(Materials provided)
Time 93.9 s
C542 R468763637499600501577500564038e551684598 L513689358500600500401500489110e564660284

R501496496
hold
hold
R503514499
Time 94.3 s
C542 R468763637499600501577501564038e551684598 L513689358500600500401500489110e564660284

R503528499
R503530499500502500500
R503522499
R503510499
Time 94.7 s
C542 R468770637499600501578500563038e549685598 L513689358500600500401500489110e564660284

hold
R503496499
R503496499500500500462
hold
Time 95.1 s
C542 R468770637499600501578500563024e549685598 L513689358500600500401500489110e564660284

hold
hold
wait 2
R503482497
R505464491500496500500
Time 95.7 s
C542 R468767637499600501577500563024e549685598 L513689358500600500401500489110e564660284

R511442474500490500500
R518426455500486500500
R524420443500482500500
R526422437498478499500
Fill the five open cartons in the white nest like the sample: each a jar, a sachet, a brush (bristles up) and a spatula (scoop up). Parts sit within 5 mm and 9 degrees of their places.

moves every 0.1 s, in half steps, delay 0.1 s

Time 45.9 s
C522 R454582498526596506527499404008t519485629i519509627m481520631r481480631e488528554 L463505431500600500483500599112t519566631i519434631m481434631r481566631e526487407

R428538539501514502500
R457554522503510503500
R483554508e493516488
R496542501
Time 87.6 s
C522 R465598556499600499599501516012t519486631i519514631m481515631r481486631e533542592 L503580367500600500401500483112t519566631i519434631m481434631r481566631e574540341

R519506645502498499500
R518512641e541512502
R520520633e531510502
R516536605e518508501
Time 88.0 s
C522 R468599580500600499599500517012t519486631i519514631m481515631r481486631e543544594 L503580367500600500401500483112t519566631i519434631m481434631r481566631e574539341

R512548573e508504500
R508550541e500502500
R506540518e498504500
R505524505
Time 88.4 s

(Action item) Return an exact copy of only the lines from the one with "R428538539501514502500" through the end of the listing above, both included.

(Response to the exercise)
R428538539501514502500
R457554522503510503500
R483554508e493516488
R496542501
Time 87.6 s
C522 R465598556499600499599501516012t519486631i519514631m481515631r481486631e533542592 L503580367500600500401500483112t519566631i519434631m481434631r481566631e574540341

R519506645502498499500
R518512641e541512502
R520520633e531510502
R516536605e518508501
Time 88.0 s
C522 R468599580500600499599500517012t519486631i519514631m481515631r481486631e543544594 L503580367500600500401500483112t519566631i519434631m481434631r481566631e574539341

R512548573e508504500
R508550541e500502500
R506540518e498504500
R505524505
Time 88.4 s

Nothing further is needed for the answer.